Diritti

Le parole di Vasco mi permettono di fare una riflessione sulle carceri e sulla loro abolizione

Delle persone detenute nelle nostre carceri e delle loro condizioni si parla sempre troppo poco e allora, se Vasco Rossi fa un videomessaggio di pochi minuti, rivolto direttamente a loro, per loro, in occasione della “Maratona oratoria” organizzata dalla Camera penale di Bologna, io penso che si debba cogliere questo gesto e farlo diventare elemento di approfondimento.

Le carceri italiane sono infatti tra le più sovraffollate dell’Unione europea e, sulla situazione dei penitenziari, l’Italia registra dati migliori solo della Turchia (!!!), con una media di 120 detenuti ogni 100 posti contro i 127 delle carceri turche, nonché il più alto tasso percentuale di over 50. Ci sono i numeri, ma soprattutto ci sono le persone, oltre 53mila, che vivono una condizione di estremo disagio, certamente aumentato con l’inizio e il perdurare della pandemia.

Nel 2020 i morti in carcere sono stati 154 di cui 61 sono stati accertati come suicidi, quasi un terzo. Da gennaio 2021 se ne contano già 22. L’ultimo è Luca, un 25enne campano. Tossicodipendente. Venticinque anni e un contesto dentro il quale evidentemente il suo disagio non è riuscito a reggere. Un caso emblematico, se pensiamo che un detenuto su tre, sconta la sua pensa per reati legati all’abuso di sostanze stupefacenti. Ebbene, qualcuno certamente penserà: “ma che ce frega!”.

Del resto, sono “delinquenti”, “tossici”, magari spacciatori, relitti della società.

Per fortuna abbiamo un faro acceso, sempre più oscurato però dai moralismi e dai bigottismi, dall’indifferenza dilagante del nostro secolo, dalla deficienza civile della nostra politica. È l’art. 27 della Costituzione dentro il quale è specificato chiaramente che “le pene non possono consistere in trattamenti contrari al senso di umanità e devono tendere alla rieducazione del condannato”.

Ebbene non è solo un mio parere quello per cui tale principio, nel nostro paese, viene meno ormai da troppo tempo.
Detto questo, si apre un altro tema che mi preme sottolineare. Perché se i termini “rieducazione” e “reinserimento” costituiscono la finalità ideologica della pena, per cui lo Stato durante l’esecuzione della stessa, deve creare le condizioni necessarie affinché il condannato possa “reinserirsi” nella società in modo dignitoso mettendolo poi in condizioni, una volta in libertà, di non commettere nuovi reati, capiamo immediatamente che, a prescindere da come uno la pensi, tale sintesi viene meno e quel principio costituzionale viene costantemente violato. E anche qui parlano i dati: il tasso di recidiva dei carcerati in Italia è pari al 68%.
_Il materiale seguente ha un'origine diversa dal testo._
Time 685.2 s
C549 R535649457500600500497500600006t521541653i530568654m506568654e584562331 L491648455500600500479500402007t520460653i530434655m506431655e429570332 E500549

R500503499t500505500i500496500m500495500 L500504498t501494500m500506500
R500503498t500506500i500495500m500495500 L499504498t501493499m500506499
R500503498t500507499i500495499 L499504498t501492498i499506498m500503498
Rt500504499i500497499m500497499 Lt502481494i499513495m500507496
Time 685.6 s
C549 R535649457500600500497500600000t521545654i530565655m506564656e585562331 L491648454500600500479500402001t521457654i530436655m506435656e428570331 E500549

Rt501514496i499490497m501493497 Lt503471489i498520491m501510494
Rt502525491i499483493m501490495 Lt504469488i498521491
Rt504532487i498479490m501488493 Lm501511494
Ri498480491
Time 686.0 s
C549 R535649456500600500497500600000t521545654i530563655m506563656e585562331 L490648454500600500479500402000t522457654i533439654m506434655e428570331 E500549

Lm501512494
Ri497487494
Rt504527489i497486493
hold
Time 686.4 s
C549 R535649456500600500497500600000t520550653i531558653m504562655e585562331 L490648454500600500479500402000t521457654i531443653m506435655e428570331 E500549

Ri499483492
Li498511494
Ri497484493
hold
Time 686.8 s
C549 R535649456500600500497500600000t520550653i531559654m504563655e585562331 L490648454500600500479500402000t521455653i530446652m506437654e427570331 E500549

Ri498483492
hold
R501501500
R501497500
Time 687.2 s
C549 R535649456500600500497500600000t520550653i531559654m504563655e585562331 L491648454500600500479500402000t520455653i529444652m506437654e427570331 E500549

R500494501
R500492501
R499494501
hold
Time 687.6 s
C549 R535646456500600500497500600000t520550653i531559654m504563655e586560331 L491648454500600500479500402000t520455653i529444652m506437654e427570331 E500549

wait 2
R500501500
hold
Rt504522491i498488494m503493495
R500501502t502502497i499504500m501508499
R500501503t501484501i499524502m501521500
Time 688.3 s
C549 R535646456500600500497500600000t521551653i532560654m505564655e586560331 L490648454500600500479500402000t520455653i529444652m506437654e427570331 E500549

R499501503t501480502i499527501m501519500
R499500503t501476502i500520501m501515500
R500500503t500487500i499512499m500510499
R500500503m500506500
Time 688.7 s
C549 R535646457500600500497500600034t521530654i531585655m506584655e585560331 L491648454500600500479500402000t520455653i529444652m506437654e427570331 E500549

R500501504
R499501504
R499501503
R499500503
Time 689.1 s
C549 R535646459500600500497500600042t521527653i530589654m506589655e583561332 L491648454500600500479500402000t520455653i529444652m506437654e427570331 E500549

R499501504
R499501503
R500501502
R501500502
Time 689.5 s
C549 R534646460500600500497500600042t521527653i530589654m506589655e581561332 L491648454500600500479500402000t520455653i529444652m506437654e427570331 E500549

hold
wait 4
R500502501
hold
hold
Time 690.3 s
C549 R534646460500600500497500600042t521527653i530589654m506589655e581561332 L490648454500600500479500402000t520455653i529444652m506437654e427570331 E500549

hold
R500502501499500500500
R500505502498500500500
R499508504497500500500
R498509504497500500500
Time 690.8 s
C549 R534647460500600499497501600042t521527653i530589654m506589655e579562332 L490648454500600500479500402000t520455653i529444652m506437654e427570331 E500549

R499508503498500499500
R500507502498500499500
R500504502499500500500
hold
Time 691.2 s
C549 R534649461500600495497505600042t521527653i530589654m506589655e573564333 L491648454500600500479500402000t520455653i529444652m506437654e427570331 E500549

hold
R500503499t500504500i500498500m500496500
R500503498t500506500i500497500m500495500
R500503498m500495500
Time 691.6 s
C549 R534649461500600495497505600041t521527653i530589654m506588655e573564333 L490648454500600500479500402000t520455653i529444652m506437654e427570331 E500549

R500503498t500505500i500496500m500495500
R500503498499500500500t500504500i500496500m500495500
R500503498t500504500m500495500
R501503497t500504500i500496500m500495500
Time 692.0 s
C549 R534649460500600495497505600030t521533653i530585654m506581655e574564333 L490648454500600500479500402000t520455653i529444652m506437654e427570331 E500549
Dopodiché, invece di ragionare sul sistema penitenziario italiano, sulla legalizzazione delle sostanze, quindi sulla depenalizzazione dei reati correlati e/o conseguenti, e su misure alternative per cui dal carcere, in tanti, troppi, neanche ci dovrebbero passare, sentiamo da anni un unico mantra: “Costruiamo più carceri”. Belin, che illuminati che siamo! Che strateghi!

Poi c’è un tema che va ancora oltre, per cui, per quanto mi riguarda, il carcere in sé, per come si concretizza, mero strumento punitivo, vada abolito. Lo pensassi solo io mi direste che sono pazza e invece non potete farlo perché addirittura lo hanno dichiarato, solo per fare qualche esempio emblematico, l’ex magistrato del pool di “mani pulite” Gherardo Colombo, il sociologo Luigi Manconi, o Thomas Galli che ha lavorato 15 anni nel sistema penale dirigendo alcune carceri italiane. Perché semplicemente è inaccettabile l’idea e la pratica di rinchiudere in una gabbia alcune decine di migliaia di nostri simili, arrivando ad annullare non soltanto la loro mobilità fisica ma anche l’accesso alla cultura, alla socializzazione, alla vita affettiva e in generale alle risorse materiali e simboliche su cui si costruisce l’identità e la dignità della persona.

E allora, tornando a Vasco Rossi, oggi si può solo dare “un senso a questa condizione, anche se questa condizione un senso non ce l’ha”. “Tenete duro!” gli ha detto. “Teniamo duro. Bisogna tenere duro, in ogni caso, sia dentro che fuori” ha concluso. Io invece voglio concludere con una frase di Angela Davis: “Le prigioni non eliminano i problemi sociali, eliminano gli esseri umani”.